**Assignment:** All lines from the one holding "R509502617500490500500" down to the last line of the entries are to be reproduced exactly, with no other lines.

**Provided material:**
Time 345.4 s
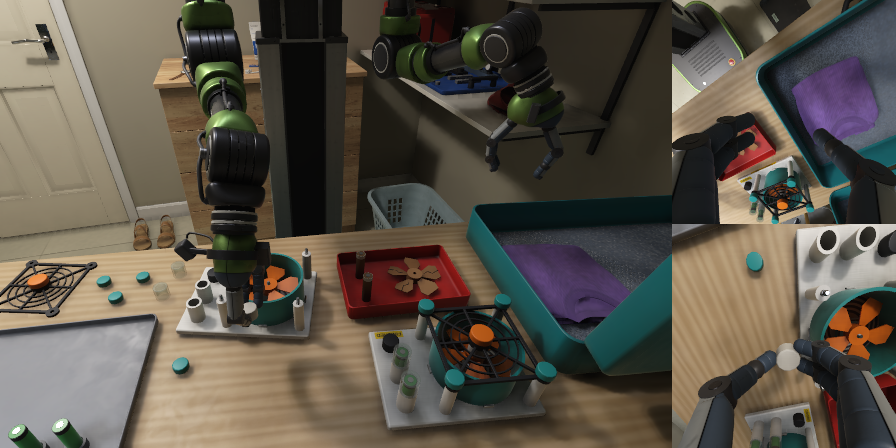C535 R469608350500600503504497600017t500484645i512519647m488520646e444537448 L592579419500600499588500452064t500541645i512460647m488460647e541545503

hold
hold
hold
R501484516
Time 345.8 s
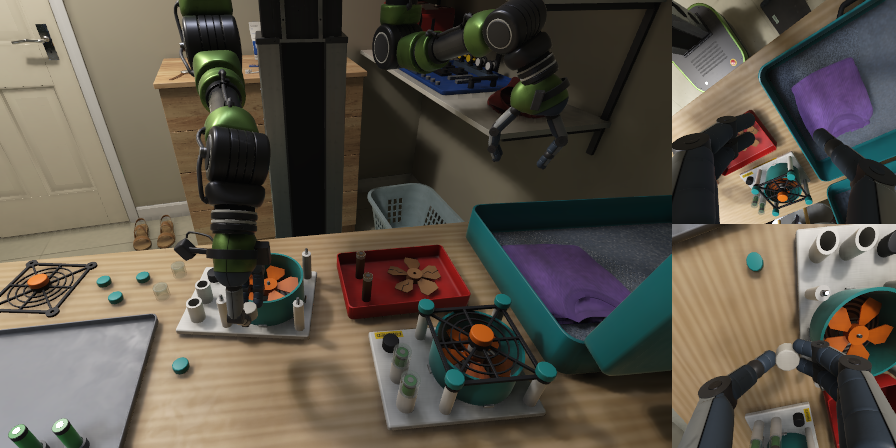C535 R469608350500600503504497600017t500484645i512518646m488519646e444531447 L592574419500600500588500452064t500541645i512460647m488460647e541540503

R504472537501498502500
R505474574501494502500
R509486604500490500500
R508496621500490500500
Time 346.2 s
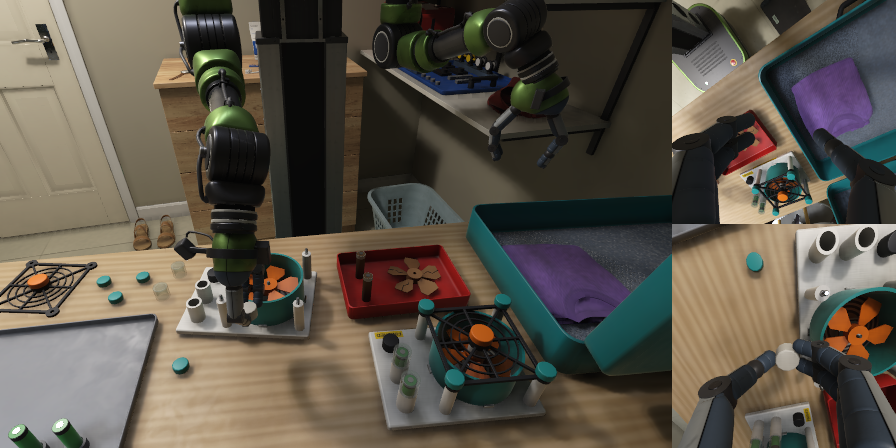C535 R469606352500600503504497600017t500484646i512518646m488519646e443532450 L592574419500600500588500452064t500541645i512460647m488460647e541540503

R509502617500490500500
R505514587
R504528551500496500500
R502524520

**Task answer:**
R509502617500490500500
R505514587
R504528551500496500500
R502524520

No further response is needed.